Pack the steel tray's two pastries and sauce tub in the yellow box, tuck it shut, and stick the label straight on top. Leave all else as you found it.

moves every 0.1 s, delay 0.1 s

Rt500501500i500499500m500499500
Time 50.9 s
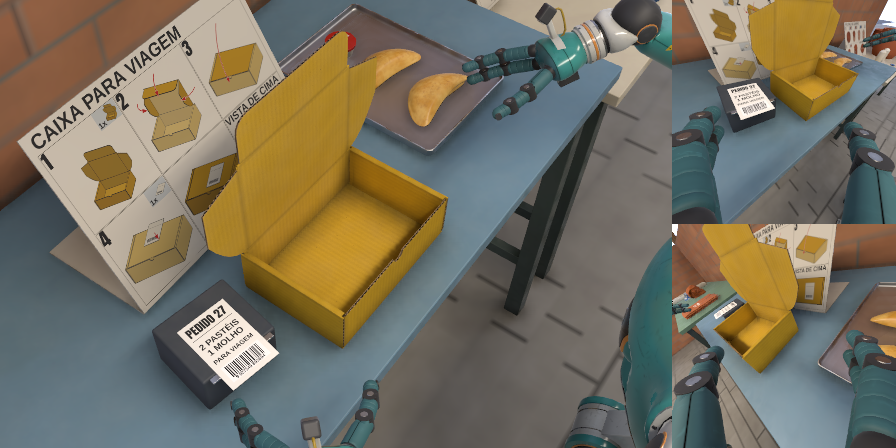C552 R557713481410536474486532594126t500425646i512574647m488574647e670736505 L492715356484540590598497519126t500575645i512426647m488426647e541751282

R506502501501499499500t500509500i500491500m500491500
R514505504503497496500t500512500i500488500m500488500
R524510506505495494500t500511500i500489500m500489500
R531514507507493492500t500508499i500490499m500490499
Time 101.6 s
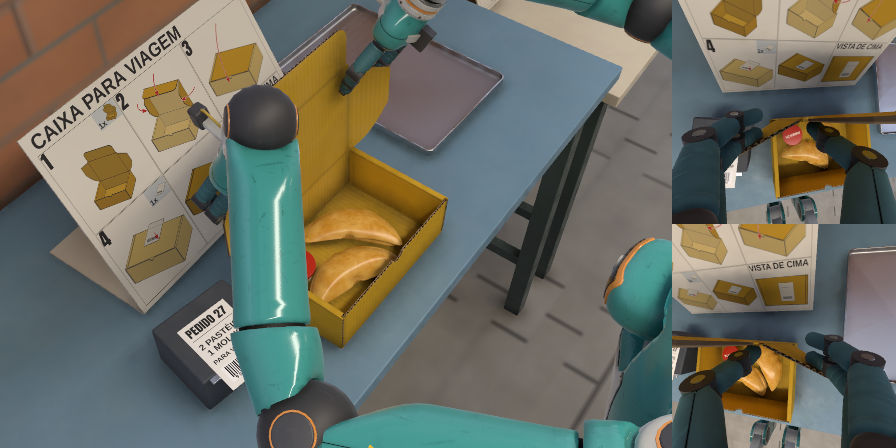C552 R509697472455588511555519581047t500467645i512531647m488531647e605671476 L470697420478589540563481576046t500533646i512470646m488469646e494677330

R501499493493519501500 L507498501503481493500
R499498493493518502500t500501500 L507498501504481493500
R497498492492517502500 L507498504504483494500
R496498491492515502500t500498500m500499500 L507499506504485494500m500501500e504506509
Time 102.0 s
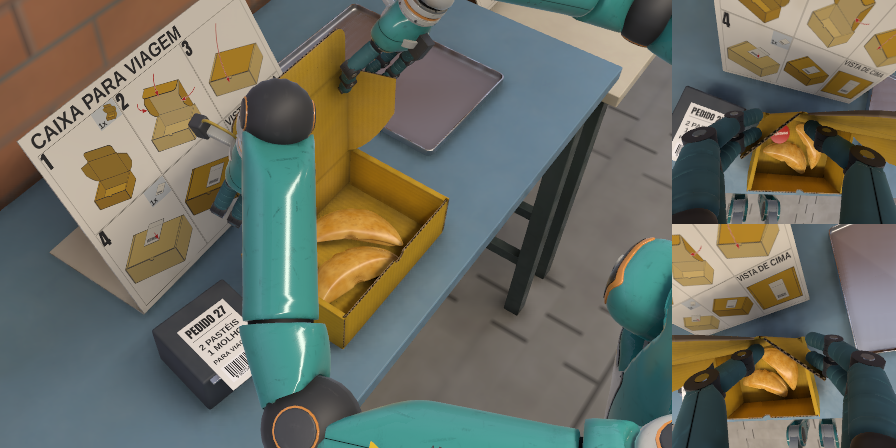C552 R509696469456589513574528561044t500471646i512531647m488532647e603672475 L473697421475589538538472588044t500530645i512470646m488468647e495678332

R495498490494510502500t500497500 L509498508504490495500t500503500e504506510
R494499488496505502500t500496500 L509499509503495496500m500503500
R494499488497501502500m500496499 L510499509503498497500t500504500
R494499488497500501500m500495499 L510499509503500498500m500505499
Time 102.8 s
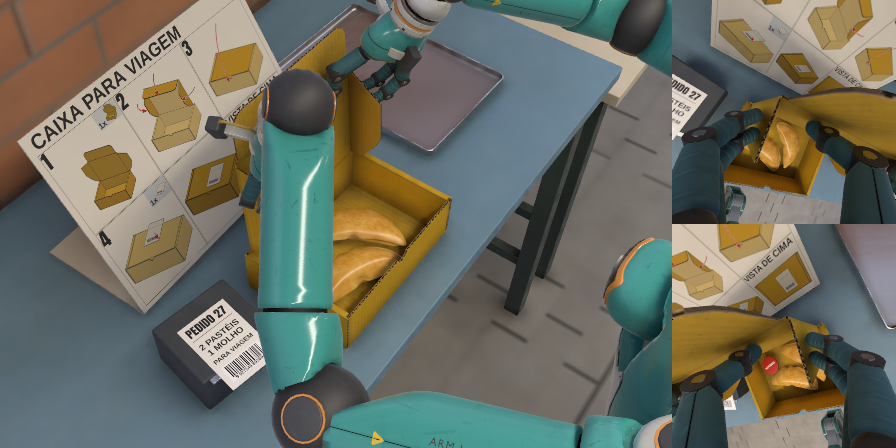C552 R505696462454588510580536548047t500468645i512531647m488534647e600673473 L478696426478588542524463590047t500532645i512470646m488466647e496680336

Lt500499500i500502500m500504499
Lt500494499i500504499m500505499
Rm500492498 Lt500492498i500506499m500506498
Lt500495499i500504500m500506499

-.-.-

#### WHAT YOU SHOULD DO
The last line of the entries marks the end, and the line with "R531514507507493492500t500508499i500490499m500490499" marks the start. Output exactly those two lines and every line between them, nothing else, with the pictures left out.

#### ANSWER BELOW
R531514507507493492500t500508499i500490499m500490499
Time 101.6 s
C552 R509697472455588511555519581047t500467645i512531647m488531647e605671476 L470697420478589540563481576046t500533646i512470646m488469646e494677330

R501499493493519501500 L507498501503481493500
R499498493493518502500t500501500 L507498501504481493500
R497498492492517502500 L507498504504483494500
R496498491492515502500t500498500m500499500 L507499506504485494500m500501500e504506509
Time 102.0 s
C552 R509696469456589513574528561044t500471646i512531647m488532647e603672475 L473697421475589538538472588044t500530645i512470646m488468647e495678332

R495498490494510502500t500497500 L509498508504490495500t500503500e504506510
R494499488496505502500t500496500 L509499509503495496500m500503500
R494499488497501502500m500496499 L510499509503498497500t500504500
R494499488497500501500m500495499 L510499509503500498500m500505499
Time 102.8 s
C552 R505696462454588510580536548047t500468645i512531647m488534647e600673473 L478696426478588542524463590047t500532645i512470646m488466647e496680336

Lt500499500i500502500m500504499
Lt500494499i500504499m500505499
Rm500492498 Lt500492498i500506499m500506498
Lt500495499i500504500m500506499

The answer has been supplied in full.